Saturday, April 15, 2006

Remote-controlled fruit flies

ScienceDirect - Cell: Remote Control of Behavior through Genetically Targeted Photostimulation of Neurons: You gotta love this! How many contemporary science journals publish an article that cites a source from the 18th century? This article, published last April on remote-control of Drosophila melanogaster via lasers starts off by citing Galvani's famous De viribus electricitatis in motu musculari commentarius (Bologna: Typographia Instituti Scientiarium, 1791). Susana Q. Lima and Gero Miesenböck, from the Department of Cell Biology, Yale University School of Medicine write in Cell:
if ... the intended target cells are equipped with a “receiver” that allows them to decode a publicly broadcast stimulus, multiple targets might be addressed simultaneously and selectively... The capacity to control defined populations of neurons noninvasively would represent a significant step in moving neuroscience from passive observation—which neuronal activity patterns are correlated with a given behavior?—to active and predictive manipulation of behavior.

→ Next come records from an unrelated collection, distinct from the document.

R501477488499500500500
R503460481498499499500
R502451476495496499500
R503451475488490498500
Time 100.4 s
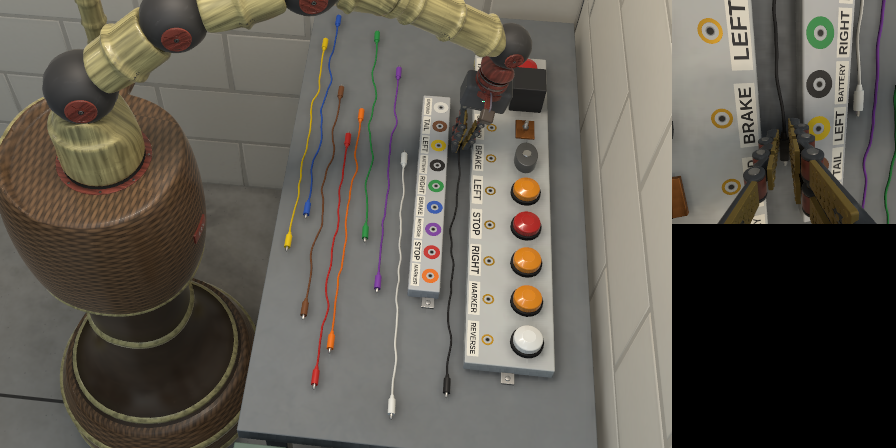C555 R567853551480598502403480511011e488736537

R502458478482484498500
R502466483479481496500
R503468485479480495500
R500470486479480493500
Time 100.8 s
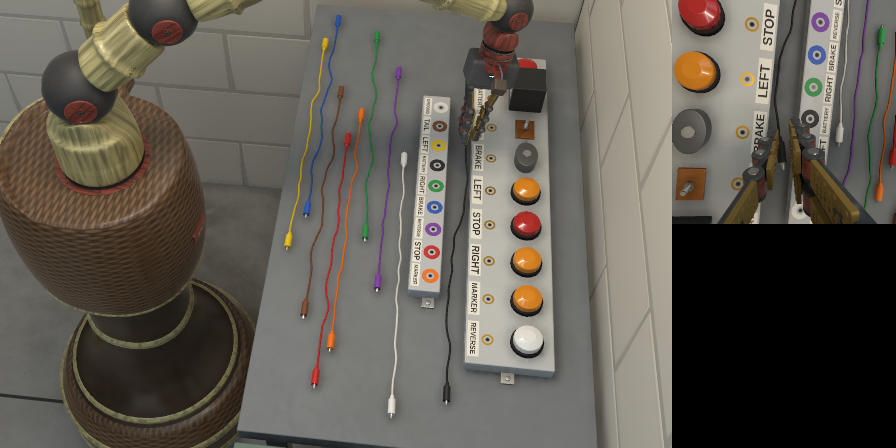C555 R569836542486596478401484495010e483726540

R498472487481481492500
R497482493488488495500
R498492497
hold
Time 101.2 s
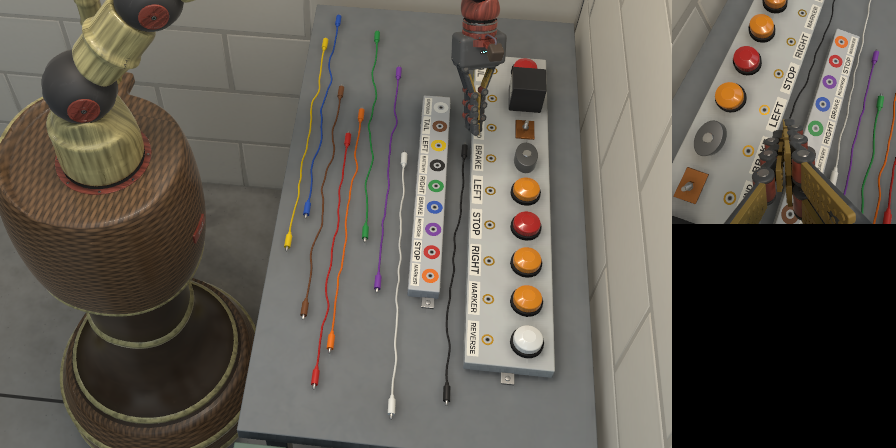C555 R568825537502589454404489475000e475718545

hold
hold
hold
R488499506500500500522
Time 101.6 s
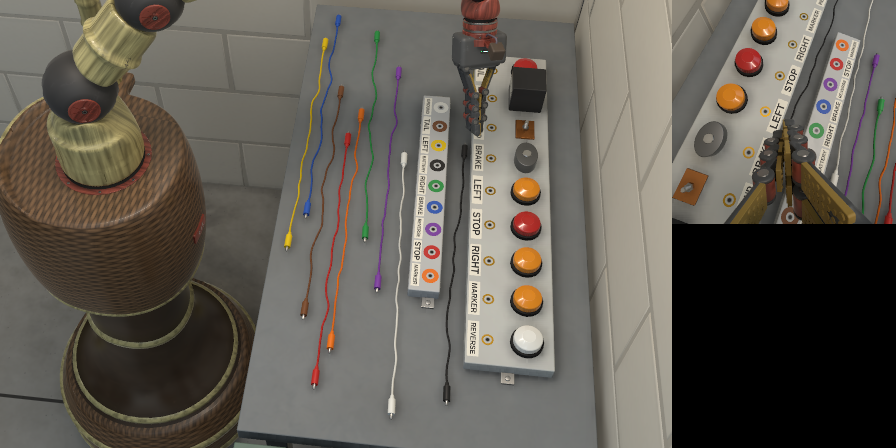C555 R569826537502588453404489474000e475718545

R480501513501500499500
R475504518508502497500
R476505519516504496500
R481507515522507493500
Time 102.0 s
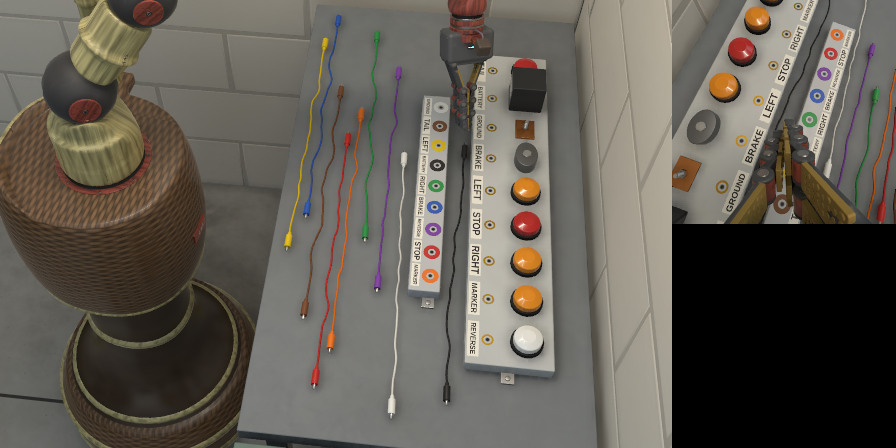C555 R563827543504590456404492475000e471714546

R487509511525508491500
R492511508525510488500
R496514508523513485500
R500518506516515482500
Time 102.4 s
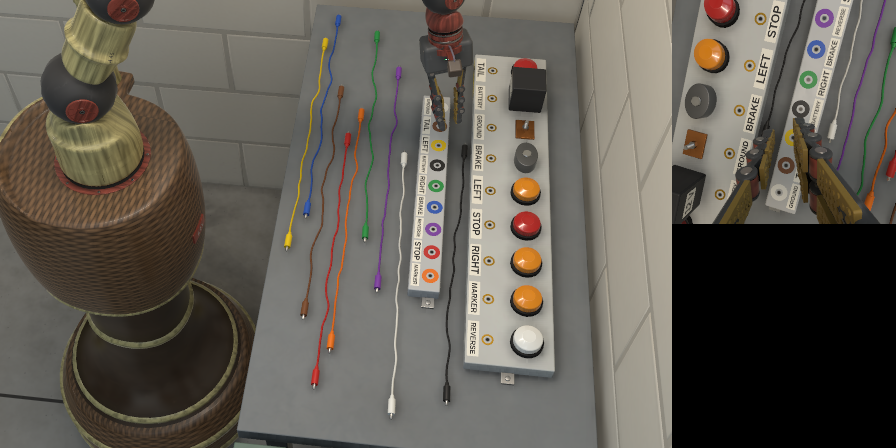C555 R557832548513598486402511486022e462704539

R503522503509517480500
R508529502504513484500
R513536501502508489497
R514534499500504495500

We report experiments in Drosophila that realize this scenario. Unfocused laser light played the part of the publicly broadcast stimulus; genetically encoded “phototriggers” of action potentials ... served as the cell type-specific receivers that transduced the optical signal into electrical activity. Brief pulses of laser light allowed us to activate genetically circumscribed groups of central neurons and control specific behaviors in flies moving freely within the optical field. ...genetically targeted photostimulation was used to investigate the role of dopaminergic neurons in the control of movement. We found that an acute increase in dopaminergic signaling alters the extent of locomotor activity and the walking patterns in which this activity is expressed.